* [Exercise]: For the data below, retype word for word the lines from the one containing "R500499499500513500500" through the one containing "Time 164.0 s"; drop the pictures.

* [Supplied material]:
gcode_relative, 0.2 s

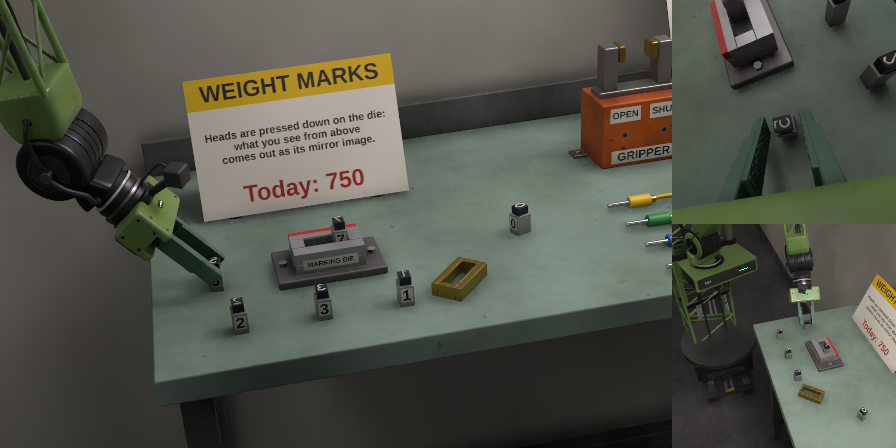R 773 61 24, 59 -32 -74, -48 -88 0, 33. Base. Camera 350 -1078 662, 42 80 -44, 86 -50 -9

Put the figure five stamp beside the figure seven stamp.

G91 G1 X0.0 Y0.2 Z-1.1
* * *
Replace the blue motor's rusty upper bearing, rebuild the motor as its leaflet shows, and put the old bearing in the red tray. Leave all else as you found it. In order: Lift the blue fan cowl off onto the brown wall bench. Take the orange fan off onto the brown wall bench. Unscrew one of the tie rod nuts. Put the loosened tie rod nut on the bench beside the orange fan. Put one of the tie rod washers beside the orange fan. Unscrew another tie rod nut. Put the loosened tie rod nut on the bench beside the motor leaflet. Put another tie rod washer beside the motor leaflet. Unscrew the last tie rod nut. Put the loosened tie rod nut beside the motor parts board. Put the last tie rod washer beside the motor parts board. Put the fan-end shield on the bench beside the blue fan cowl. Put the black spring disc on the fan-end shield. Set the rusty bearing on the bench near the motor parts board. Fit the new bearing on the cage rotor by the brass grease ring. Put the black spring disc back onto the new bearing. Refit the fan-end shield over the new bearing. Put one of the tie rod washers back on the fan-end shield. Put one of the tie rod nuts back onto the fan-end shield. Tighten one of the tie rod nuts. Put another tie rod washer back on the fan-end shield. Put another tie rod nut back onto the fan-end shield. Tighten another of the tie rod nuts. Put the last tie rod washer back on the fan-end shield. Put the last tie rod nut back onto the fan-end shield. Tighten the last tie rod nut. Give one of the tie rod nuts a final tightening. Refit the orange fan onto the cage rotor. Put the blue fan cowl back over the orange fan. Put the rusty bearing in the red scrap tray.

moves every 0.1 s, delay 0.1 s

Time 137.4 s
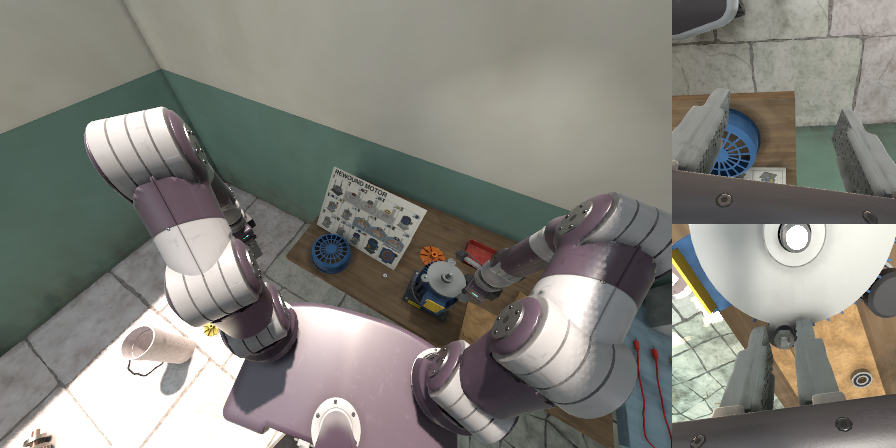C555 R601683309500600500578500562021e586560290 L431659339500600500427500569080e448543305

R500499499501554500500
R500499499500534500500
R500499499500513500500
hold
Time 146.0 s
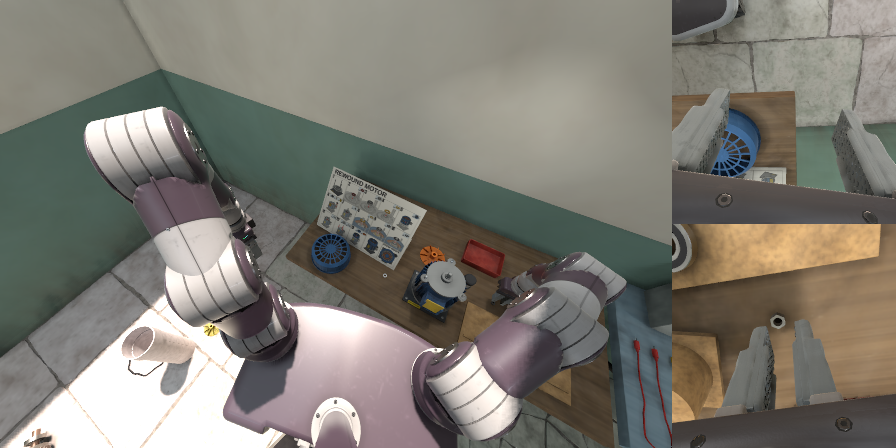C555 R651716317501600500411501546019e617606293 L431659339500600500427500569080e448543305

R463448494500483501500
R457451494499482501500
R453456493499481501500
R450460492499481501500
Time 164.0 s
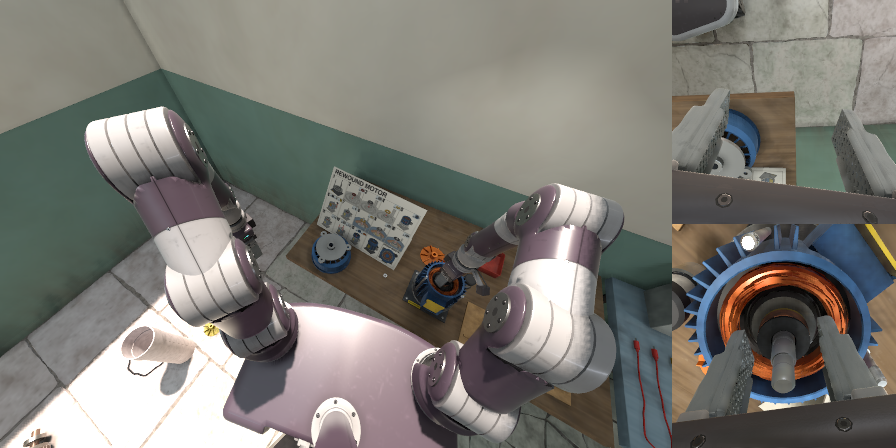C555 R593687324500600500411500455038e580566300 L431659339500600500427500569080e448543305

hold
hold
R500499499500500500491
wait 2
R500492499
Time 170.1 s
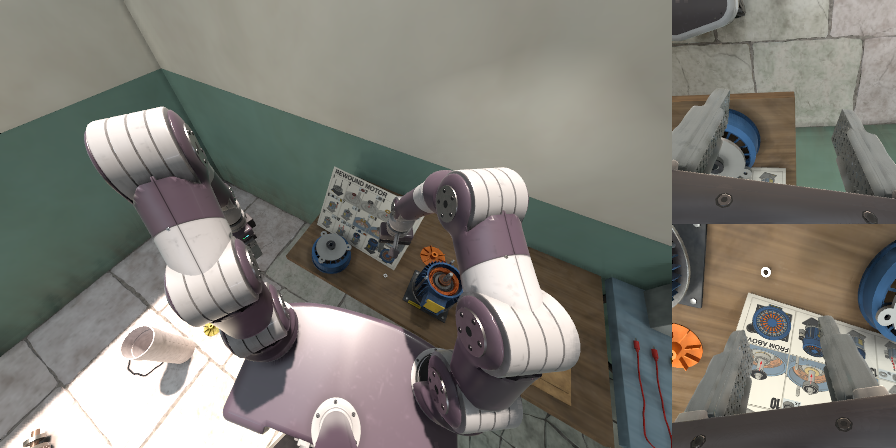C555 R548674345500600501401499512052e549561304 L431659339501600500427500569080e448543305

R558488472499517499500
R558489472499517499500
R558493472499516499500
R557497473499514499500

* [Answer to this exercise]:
R500499499500513500500
hold
Time 146.0 s
C555 R651716317501600500411501546019e617606293 L431659339500600500427500569080e448543305

R463448494500483501500
R457451494499482501500
R453456493499481501500
R450460492499481501500
Time 164.0 s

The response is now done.